Broadbent Steven D, Wang Wuyang, Linsdell Paul
Department of Physiology and Biophysics, Dalhousie University, PO Box 15000, Halifax, NS B3H 4R2, Canada.
Biochem Cell Biol. 2014 Oct;92(5):390-6. doi: 10.1139/bcb-2014-0066. Epub 2014 Aug 20.
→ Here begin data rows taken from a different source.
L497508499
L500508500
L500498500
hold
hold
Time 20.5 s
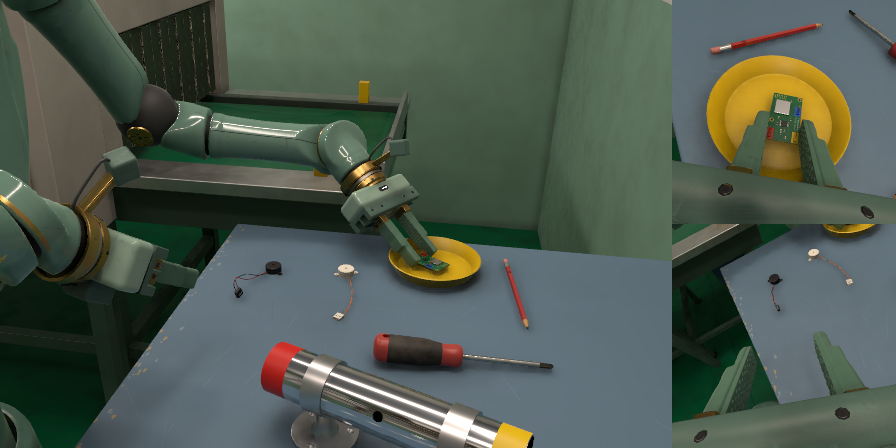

Activity of the cystic fibrosis transmembrane conductance regulator (CFTR) chloride channel is thought to be controlled by cytoplasmic factors. However, recent evidence has shown that overall channel activity is also influenced by extracellular anions that interact directly with the extracellular loops (ECLs) of the CFTR protein. Very little is known about the structure of the ECLs or how substances interacting with these ECLs might affect CFTR function. We used patch-clamp recording to investigate the accessibility of cysteine-reactive reagents to cysteines introduced throughout ECL1 and 2 key sites in ECL4. Furthermore, interactions between ECL1 and ECL4 were investigated by the formation of disulfide crosslinks between cysteines introduced into these 2 regions. Crosslinks could be formed between R899C (in ECL4) and a number of sites in ECL1 in a manner that was dependent on channel activity, suggesting that the relative orientation of these 2 loops changes on activation. Formation of these crosslinks inhibited channel function, suggesting that relative movement of these ECLs is important to normal channel function. Implications of these findings for the effects of mutations in the ECLs that are associated with cystic fibrosis and interactions with extracellular substances that influence channel activity are discussed.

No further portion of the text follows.